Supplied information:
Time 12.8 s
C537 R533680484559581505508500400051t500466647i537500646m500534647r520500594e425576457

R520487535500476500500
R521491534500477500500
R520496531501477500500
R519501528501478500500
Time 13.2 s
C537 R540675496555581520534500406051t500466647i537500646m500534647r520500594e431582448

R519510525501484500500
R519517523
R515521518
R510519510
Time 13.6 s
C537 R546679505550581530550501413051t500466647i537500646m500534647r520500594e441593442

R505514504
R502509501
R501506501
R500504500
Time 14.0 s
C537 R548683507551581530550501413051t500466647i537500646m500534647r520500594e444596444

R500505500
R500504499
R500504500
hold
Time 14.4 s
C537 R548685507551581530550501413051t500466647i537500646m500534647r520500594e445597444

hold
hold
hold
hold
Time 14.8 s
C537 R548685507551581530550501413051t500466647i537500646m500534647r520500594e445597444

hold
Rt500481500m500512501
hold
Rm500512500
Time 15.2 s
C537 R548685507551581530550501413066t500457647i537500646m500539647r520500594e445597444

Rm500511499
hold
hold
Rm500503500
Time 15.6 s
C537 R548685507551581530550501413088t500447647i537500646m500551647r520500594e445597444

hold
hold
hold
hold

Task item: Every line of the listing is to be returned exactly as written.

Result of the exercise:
Time 12.8 s
C537 R533680484559581505508500400051t500466647i537500646m500534647r520500594e425576457

R520487535500476500500
R521491534500477500500
R520496531501477500500
R519501528501478500500
Time 13.2 s
C537 R540675496555581520534500406051t500466647i537500646m500534647r520500594e431582448

R519510525501484500500
R519517523
R515521518
R510519510
Time 13.6 s
C537 R546679505550581530550501413051t500466647i537500646m500534647r520500594e441593442

R505514504
R502509501
R501506501
R500504500
Time 14.0 s
C537 R548683507551581530550501413051t500466647i537500646m500534647r520500594e444596444

R500505500
R500504499
R500504500
hold
Time 14.4 s
C537 R548685507551581530550501413051t500466647i537500646m500534647r520500594e445597444

hold
hold
hold
hold
Time 14.8 s
C537 R548685507551581530550501413051t500466647i537500646m500534647r520500594e445597444

hold
Rt500481500m500512501
hold
Rm500512500
Time 15.2 s
C537 R548685507551581530550501413066t500457647i537500646m500539647r520500594e445597444

Rm500511499
hold
hold
Rm500503500
Time 15.6 s
C537 R548685507551581530550501413088t500447647i537500646m500551647r520500594e445597444

hold
hold
hold
hold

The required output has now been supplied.